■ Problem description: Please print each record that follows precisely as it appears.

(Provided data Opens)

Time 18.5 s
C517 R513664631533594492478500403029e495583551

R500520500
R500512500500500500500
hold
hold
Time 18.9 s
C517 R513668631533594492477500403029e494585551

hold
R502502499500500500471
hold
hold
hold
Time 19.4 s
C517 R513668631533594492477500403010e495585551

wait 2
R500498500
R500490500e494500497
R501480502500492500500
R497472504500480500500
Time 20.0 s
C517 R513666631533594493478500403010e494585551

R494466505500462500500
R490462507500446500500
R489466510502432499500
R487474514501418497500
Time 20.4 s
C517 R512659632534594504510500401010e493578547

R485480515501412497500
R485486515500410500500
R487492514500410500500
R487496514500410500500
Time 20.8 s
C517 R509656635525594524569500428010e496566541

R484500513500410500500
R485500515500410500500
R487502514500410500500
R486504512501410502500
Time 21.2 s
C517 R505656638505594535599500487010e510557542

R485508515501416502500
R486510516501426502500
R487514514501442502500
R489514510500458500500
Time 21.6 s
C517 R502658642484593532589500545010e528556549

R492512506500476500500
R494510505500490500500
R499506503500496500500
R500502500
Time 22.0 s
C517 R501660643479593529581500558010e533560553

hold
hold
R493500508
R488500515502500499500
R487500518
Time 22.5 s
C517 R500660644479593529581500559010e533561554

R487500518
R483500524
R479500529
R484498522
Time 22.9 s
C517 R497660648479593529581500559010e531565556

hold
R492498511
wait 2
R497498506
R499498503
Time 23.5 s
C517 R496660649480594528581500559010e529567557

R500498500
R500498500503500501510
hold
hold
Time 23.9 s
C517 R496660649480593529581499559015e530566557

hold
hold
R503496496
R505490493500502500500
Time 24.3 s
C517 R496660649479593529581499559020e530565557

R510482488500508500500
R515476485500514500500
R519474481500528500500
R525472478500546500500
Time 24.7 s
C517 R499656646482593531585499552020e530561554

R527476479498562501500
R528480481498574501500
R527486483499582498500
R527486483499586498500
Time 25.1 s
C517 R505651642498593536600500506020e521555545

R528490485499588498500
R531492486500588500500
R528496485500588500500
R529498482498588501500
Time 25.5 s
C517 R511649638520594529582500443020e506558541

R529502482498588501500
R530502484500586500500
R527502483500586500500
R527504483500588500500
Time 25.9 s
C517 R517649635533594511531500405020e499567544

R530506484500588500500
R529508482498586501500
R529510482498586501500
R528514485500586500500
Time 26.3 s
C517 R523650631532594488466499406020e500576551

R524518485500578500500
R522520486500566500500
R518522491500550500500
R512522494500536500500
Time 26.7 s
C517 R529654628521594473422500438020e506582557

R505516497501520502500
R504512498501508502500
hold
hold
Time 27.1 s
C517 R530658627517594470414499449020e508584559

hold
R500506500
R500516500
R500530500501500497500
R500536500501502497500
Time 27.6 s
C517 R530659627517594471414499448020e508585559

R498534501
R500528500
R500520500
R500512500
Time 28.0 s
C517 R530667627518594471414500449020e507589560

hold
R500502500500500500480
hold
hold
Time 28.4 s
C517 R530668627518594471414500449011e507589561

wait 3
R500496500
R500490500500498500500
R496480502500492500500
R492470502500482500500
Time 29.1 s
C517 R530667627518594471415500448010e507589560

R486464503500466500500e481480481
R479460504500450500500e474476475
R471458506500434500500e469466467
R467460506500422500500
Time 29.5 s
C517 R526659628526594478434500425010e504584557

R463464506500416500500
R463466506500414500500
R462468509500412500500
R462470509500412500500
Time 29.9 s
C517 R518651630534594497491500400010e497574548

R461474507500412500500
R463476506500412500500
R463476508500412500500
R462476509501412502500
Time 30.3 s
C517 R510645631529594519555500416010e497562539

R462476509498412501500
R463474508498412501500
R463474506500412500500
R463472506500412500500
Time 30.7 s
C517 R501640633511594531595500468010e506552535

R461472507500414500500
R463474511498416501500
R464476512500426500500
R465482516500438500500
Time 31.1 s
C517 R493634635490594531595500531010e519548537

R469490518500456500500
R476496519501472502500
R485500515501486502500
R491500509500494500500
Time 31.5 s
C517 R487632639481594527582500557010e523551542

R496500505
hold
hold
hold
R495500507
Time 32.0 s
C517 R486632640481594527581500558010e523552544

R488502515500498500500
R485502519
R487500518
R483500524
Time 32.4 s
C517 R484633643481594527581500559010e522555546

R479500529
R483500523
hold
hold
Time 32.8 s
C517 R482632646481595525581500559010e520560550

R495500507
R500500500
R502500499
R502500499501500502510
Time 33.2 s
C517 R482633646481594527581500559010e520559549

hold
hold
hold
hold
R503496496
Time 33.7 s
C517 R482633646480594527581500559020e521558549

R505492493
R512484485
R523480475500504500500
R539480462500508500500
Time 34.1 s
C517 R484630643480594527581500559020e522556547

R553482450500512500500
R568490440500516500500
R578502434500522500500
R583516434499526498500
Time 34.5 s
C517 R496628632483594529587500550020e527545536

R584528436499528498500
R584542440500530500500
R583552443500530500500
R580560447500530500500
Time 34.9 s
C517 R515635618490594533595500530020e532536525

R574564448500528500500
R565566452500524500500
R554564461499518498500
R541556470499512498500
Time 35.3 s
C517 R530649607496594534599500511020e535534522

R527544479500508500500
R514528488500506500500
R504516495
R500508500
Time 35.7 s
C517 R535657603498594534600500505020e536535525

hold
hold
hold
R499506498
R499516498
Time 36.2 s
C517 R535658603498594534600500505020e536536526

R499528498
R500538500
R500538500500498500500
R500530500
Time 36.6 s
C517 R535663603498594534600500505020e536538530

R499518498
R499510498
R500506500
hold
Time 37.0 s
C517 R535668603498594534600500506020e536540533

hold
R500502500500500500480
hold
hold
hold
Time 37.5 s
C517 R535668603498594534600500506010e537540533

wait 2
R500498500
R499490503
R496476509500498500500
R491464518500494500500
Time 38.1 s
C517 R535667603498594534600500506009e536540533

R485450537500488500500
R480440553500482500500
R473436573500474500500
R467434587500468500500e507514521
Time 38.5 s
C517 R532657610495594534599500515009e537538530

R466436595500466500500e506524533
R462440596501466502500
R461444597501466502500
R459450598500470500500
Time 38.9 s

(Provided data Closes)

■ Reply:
Time 18.5 s
C517 R513664631533594492478500403029e495583551

R500520500
R500512500500500500500
hold
hold
Time 18.9 s
C517 R513668631533594492477500403029e494585551

hold
R502502499500500500471
hold
hold
hold
Time 19.4 s
C517 R513668631533594492477500403010e495585551

wait 2
R500498500
R500490500e494500497
R501480502500492500500
R497472504500480500500
Time 20.0 s
C517 R513666631533594493478500403010e494585551

R494466505500462500500
R490462507500446500500
R489466510502432499500
R487474514501418497500
Time 20.4 s
C517 R512659632534594504510500401010e493578547

R485480515501412497500
R485486515500410500500
R487492514500410500500
R487496514500410500500
Time 20.8 s
C517 R509656635525594524569500428010e496566541

R484500513500410500500
R485500515500410500500
R487502514500410500500
R486504512501410502500
Time 21.2 s
C517 R505656638505594535599500487010e510557542

R485508515501416502500
R486510516501426502500
R487514514501442502500
R489514510500458500500
Time 21.6 s
C517 R502658642484593532589500545010e528556549

R492512506500476500500
R494510505500490500500
R499506503500496500500
R500502500
Time 22.0 s
C517 R501660643479593529581500558010e533560553

hold
hold
R493500508
R488500515502500499500
R487500518
Time 22.5 s
C517 R500660644479593529581500559010e533561554

R487500518
R483500524
R479500529
R484498522
Time 22.9 s
C517 R497660648479593529581500559010e531565556

hold
R492498511
wait 2
R497498506
R499498503
Time 23.5 s
C517 R496660649480594528581500559010e529567557

R500498500
R500498500503500501510
hold
hold
Time 23.9 s
C517 R496660649480593529581499559015e530566557

hold
hold
R503496496
R505490493500502500500
Time 24.3 s
C517 R496660649479593529581499559020e530565557

R510482488500508500500
R515476485500514500500
R519474481500528500500
R525472478500546500500
Time 24.7 s
C517 R499656646482593531585499552020e530561554

R527476479498562501500
R528480481498574501500
R527486483499582498500
R527486483499586498500
Time 25.1 s
C517 R505651642498593536600500506020e521555545

R528490485499588498500
R531492486500588500500
R528496485500588500500
R529498482498588501500
Time 25.5 s
C517 R511649638520594529582500443020e506558541

R529502482498588501500
R530502484500586500500
R527502483500586500500
R527504483500588500500
Time 25.9 s
C517 R517649635533594511531500405020e499567544

R530506484500588500500
R529508482498586501500
R529510482498586501500
R528514485500586500500
Time 26.3 s
C517 R523650631532594488466499406020e500576551

R524518485500578500500
R522520486500566500500
R518522491500550500500
R512522494500536500500
Time 26.7 s
C517 R529654628521594473422500438020e506582557

R505516497501520502500
R504512498501508502500
hold
hold
Time 27.1 s
C517 R530658627517594470414499449020e508584559

hold
R500506500
R500516500
R500530500501500497500
R500536500501502497500
Time 27.6 s
C517 R530659627517594471414499448020e508585559

R498534501
R500528500
R500520500
R500512500
Time 28.0 s
C517 R530667627518594471414500449020e507589560

hold
R500502500500500500480
hold
hold
Time 28.4 s
C517 R530668627518594471414500449011e507589561

wait 3
R500496500
R500490500500498500500
R496480502500492500500
R492470502500482500500
Time 29.1 s
C517 R530667627518594471415500448010e507589560

R486464503500466500500e481480481
R479460504500450500500e474476475
R471458506500434500500e469466467
R467460506500422500500
Time 29.5 s
C517 R526659628526594478434500425010e504584557

R463464506500416500500
R463466506500414500500
R462468509500412500500
R462470509500412500500
Time 29.9 s
C517 R518651630534594497491500400010e497574548

R461474507500412500500
R463476506500412500500
R463476508500412500500
R462476509501412502500
Time 30.3 s
C517 R510645631529594519555500416010e497562539

R462476509498412501500
R463474508498412501500
R463474506500412500500
R463472506500412500500
Time 30.7 s
C517 R501640633511594531595500468010e506552535

R461472507500414500500
R463474511498416501500
R464476512500426500500
R465482516500438500500
Time 31.1 s
C517 R493634635490594531595500531010e519548537

R469490518500456500500
R476496519501472502500
R485500515501486502500
R491500509500494500500
Time 31.5 s
C517 R487632639481594527582500557010e523551542

R496500505
hold
hold
hold
R495500507
Time 32.0 s
C517 R486632640481594527581500558010e523552544

R488502515500498500500
R485502519
R487500518
R483500524
Time 32.4 s
C517 R484633643481594527581500559010e522555546

R479500529
R483500523
hold
hold
Time 32.8 s
C517 R482632646481595525581500559010e520560550

R495500507
R500500500
R502500499
R502500499501500502510
Time 33.2 s
C517 R482633646481594527581500559010e520559549

hold
hold
hold
hold
R503496496
Time 33.7 s
C517 R482633646480594527581500559020e521558549

R505492493
R512484485
R523480475500504500500
R539480462500508500500
Time 34.1 s
C517 R484630643480594527581500559020e522556547

R553482450500512500500
R568490440500516500500
R578502434500522500500
R583516434499526498500
Time 34.5 s
C517 R496628632483594529587500550020e527545536

R584528436499528498500
R584542440500530500500
R583552443500530500500
R580560447500530500500
Time 34.9 s
C517 R515635618490594533595500530020e532536525

R574564448500528500500
R565566452500524500500
R554564461499518498500
R541556470499512498500
Time 35.3 s
C517 R530649607496594534599500511020e535534522

R527544479500508500500
R514528488500506500500
R504516495
R500508500
Time 35.7 s
C517 R535657603498594534600500505020e536535525

hold
hold
hold
R499506498
R499516498
Time 36.2 s
C517 R535658603498594534600500505020e536536526

R499528498
R500538500
R500538500500498500500
R500530500
Time 36.6 s
C517 R535663603498594534600500505020e536538530

R499518498
R499510498
R500506500
hold
Time 37.0 s
C517 R535668603498594534600500506020e536540533

hold
R500502500500500500480
hold
hold
hold
Time 37.5 s
C517 R535668603498594534600500506010e537540533

wait 2
R500498500
R499490503
R496476509500498500500
R491464518500494500500
Time 38.1 s
C517 R535667603498594534600500506009e536540533

R485450537500488500500
R480440553500482500500
R473436573500474500500
R467434587500468500500e507514521
Time 38.5 s
C517 R532657610495594534599500515009e537538530

R466436595500466500500e506524533
R462440596501466502500
R461444597501466502500
R459450598500470500500
Time 38.9 s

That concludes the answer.